- Peščenica - Žitnjak as a part of Zagreb
- Country: Croatia
- County/City: Zagreb

Government
- • Council President: Tomica Rižmarić (M!-SDP)
- • District Council: Composition (19) M!-SDP (10) ; HDZ-DP-HSU-HSS (4) ; Davor Bernardić list (2) ; Pavle Kalinić-ZDS list (1) ; BUZ [hr]-Plavi grad (1) ; Only Croatia-DOMiNO-HS-Blok (1) ;

Area
- • Total: 35.296 km^{2} (13.628 sq mi)

Population (2021)
- • Total: 53,023
- • Density: 1,502.2/km^{2} (3,890.8/sq mi)

= Peščenica – Žitnjak =

City district of Zagreb, Croatia

Peščenica – Žitnjak is a city district in the southeastern part of Zagreb, Croatia. It consists of two parts: Peščenica (/hr/), a set of neighborhoods; and Žitnjak (/hr/), a large industrial zone on the city outskirts. The district has a total population of 56,487 (2011 census).

The smaller neighbourhoods that form the core of Peščenica, bordering Maksimir, Donji grad and Trnje, include:
- Stara Peščenica
- Donje Svetice
- Volovčica
- Ferenščica

These neighborhoods are delineated by major city arterials, such as the Slavonska Avenue and Vukovarska Avenue.

To the northeast, bordering Donja Dubrava, there are:
- Borongaj (local administration "Bruno Bušić")
- Borongaj Lugovi
- Vukomerec

To the southwest, bordering Trnje, there are:
- Folnegovićevo naselje
- local administration "Janko Matko"
- Borovje, administratively part of Savica–Šanci

The places in the outer rim, around and beyond Žitnjak, include:
- Kozari Bok
- Kozari putevi
- Savica–Šanci
- Petruševec
- Resnik
- Ivanja Reka
- Žitnjak (Struge)

==History==
Stara Peščenica and Volovčica were first planned in 1913 and built after World War I. Donje Svetice, Ferenščica, Borongaj, Folnegovićevo naselje and Vukomerec were started then and built up mostly after World War II.

Žitnjak is named after wheat (žito), as it used to be the location of wheat fields. In 1865, it was a small settlement of 10 houses and 177 inhabitants.

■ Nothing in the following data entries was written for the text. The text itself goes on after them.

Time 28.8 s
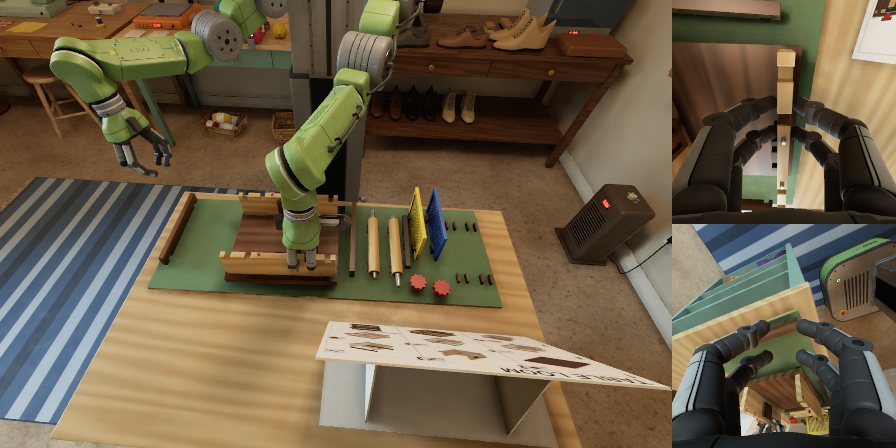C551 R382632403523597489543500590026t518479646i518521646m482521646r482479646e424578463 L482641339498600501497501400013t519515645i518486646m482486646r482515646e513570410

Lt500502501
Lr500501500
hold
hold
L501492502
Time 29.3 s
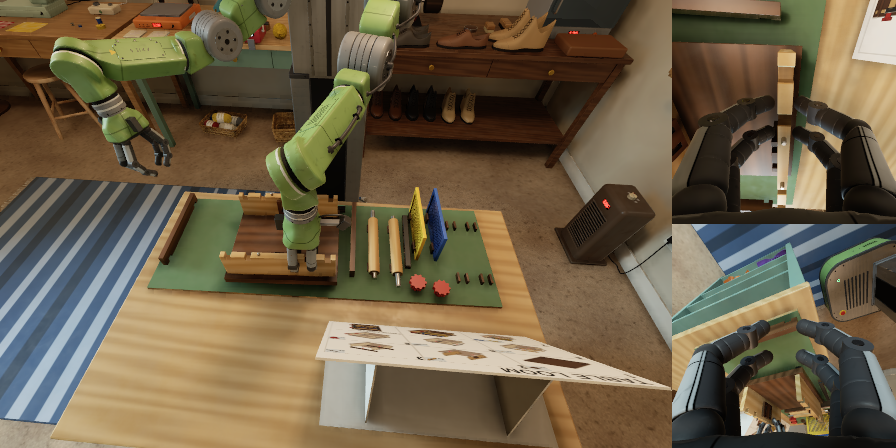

After World War II, it became an industrial zone.

Resnik and Ivanja Reka were previously villages, and their first mention dates from 1217. They were urbanized after World War II, particularly in the 1980s.

Ivanja Reka remains a standalone settlement, but Resnik stopped being tracked as one after 1971, when it had 456 residents.

Peščenica has been made famous locally by its resident and self-proclaimed president of the "Republic of Peščenica" Željko Malnar, a maverick traveler, author and talk show host.